Political commentator Professor
Heneri Dzinotyiwei differed.
He said the controversial move by Gono
pointed to the existence of a clique
of people who were preparing for their
future in the event of far-reaching
change on the political
landscape.
"Gono is doing this for his own sake," he said. "He may be
aware of what
most of us are not yet aware of and may well be preparing for
his future.
Perhaps he may very soon be called upon to account for some of
his decisions
and feels he should smoothen his relationship with those who
matter most.
"Judges are a major institution when it comes to matters of
shaping the way
forward. Gono's primary challenge at the moment is to focus
on the economy.
Giving perks to judges does not contribute to that
focus."
Progressive Teachers Union of Zimbabwe (PTUZ) chairman Raymond
Majongwe was
up in arms. Members of the teaching profession are among the
least paid
civil servants. They have constantly staged strikes, while many
have
resigned and crossed the border into South Africa or Botswana where
some
have taken up menial but better paying jobs.
"I smell a rat,"
Majongwe quipped. "There is a very opaque deal in the
offing.

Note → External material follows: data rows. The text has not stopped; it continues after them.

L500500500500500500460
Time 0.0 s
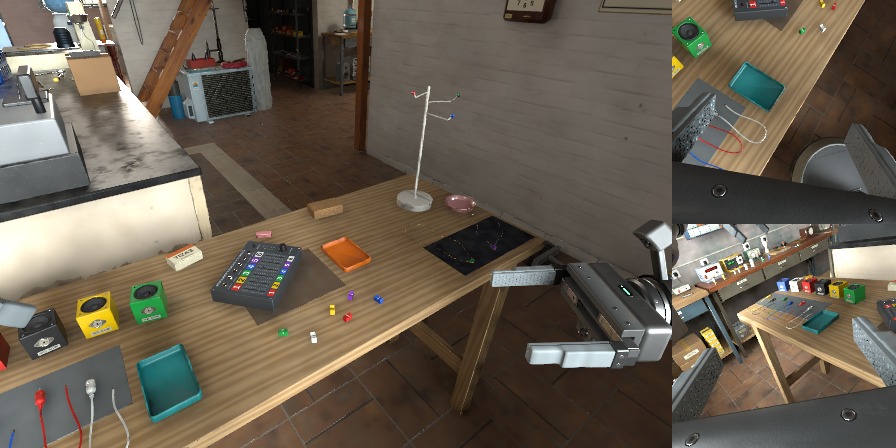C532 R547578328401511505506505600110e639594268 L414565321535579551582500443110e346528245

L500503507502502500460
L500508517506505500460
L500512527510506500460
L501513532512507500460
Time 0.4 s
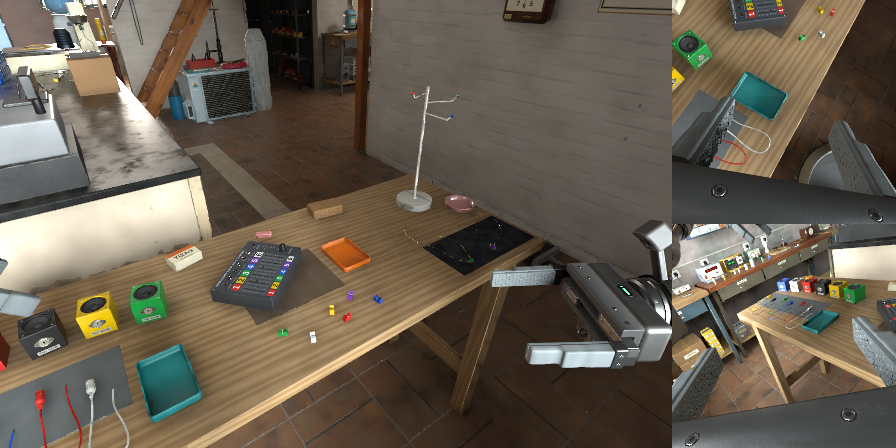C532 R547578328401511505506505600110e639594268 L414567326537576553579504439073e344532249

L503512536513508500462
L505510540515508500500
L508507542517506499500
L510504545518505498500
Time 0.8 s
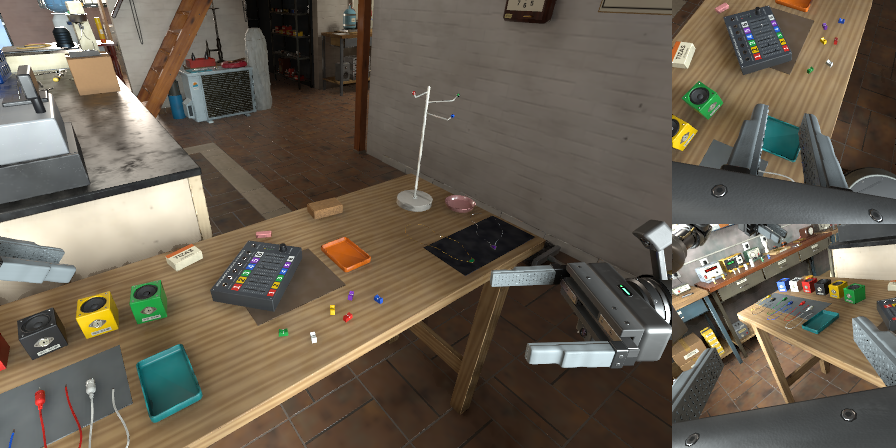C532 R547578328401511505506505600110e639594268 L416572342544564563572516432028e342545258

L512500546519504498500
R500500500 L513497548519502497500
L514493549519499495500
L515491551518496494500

It looks like
somebody is planning ahead. Obviously whatever the
outcome of the talks, the
next government will find itself going for two to
three years with the same
judges.
"This could be a case of the current government trying to retain
control of
the judiciary. We will get to know about this in the foreseeable
future.
"Gono is not aware that he is putting the bench in a very
invidious
position. He needs to be reminded that the credibility of the
judges lies
upon their independence. He is setting a very dangerous
precedent."
Majongwe said if this was meant to be an honest move, Gono
should advance
the same perks to university lecturers "who are also being
lured with fat
perks outside the country".
He says the central bank
governor's actions demonstrate that he now enjoys
too much power and has
become the "de-facto Prime Minister of the country".
Arthur Mutambara,
leader of the smaller faction of the MDC wrote in a press
article two months
ago that elected MDC MPs who now form the majority in
Parliament will demand
the "immediate removal from office, and criminal
prosecution of, the RBZ
Governor, Gideon Gono".
In another article which was published on April
15, Gugulethu Moyo, a
Zimbabwean lawyer who was the company secretary of
Associated Newspaper,
publishers of the now banned Daily News, but who is
now based in London, put
everything in a nutshell.
"Over the past
seven years, the judges of Zimbabwe's courts - virtually all
of whom owe
their jobs to Mugabe's ruling Zanu-PF party - have operated, day
in and day
out, in a world suffused with politics.
"Judges appointed or retained on
the bench after 2001 were chosen for one
quality above all others: their
apparent willingness to lend the court's
process to the service of Mugabe's
executive.
She was commenting on the refusal by high court Judge Tendai
Uchena to
compel the immediate release of the 29 March presidential election
results.
In numerous cases, she wrote, challenging the legitimacy of the
executive
measures that were palpably in violation of the law and the norms
of
justice, the new judges departed from established legal principles in
order
to render executive actions legitimate.
"With few exceptions,
the newly-appointed judges have actively collaborated
with a regime that has
systematically violated human rights and subverted
the rule of law in order
to maintain its hold on power, she said.
"No one is appointed to
Zimbabwe's bench without deep political connections,
especially not since
about 2000, when the ruling party's hold on power was
seriously
threatened."
"Mugabe's government has ensured their compliance by
co-opting them into a
number of schemes that compromised their independence.
Independent audits of
Zimbabwe's Fast-track Land Resettlement Scheme show
that, with the exception
of two or three individuals, all judges serving in
the High Court were
propelled to the front of a long queue of ruling party
cronies who were
given farms acquired from white commercial farmers under
legally
questionable arrangements.
"Over the years, the farming
judges have benefited from preferential loans,
subsidised farming equipment,
fuel and other government assistance to enable
their farming enterprises,
which they juggle with regular court duties.
"Authorities turn a blind
eye while judges spend most of their working hours
farming instead of
hearing cases, or use their clerks to sell tomatoes and
chickens in court
premises to a captive market of litigation lawyers."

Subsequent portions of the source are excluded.